I'm writing a script, that should fill the new table with data in the shortest terms (~650Gb table).
The partition(hash) key is different between all records, so I can't imagine the better key.
I've set the provisioned WCU for this table at 4k.
When script works, 16 independent threads put different data into the table at a high rate. During execution, I receive ProvisionedThroghputException. The Cloudwatch graphs show that consumed WCU is capped at 1000WCU.
It could happen if all data is put to one partition.
As I understand, the DynamoDb would create the new partition, when data size would exceed the 10Gb limit. Is it so?
So, during this data fill operation, I have only 1 partition and the limit of 1000WCU is understandable.
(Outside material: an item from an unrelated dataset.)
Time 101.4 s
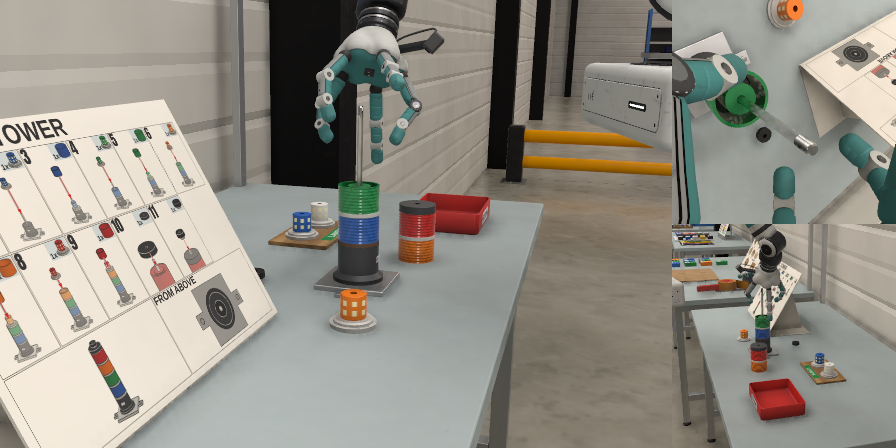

I've checked the https://aws.amazon.com/ru/premiumsupport/knowledge-center/dynamodb-table-throttled/
But seems that these suggestions are applied to already filled tables and you try to add a lot of new data there.
So I have 3 questions:
1. How I can speed up the process of inserting data into the new empty table?
2. When DynamoDB decide to create a new partition?
3. Can I set up a minimum number of partitions (for ex. 4), to use all the power of provisioned WCU (4k)?
UPD2 the HASH key is long number. Actually it's not strongly unique. But max rows with same HASH key but different RANGE keys is 2.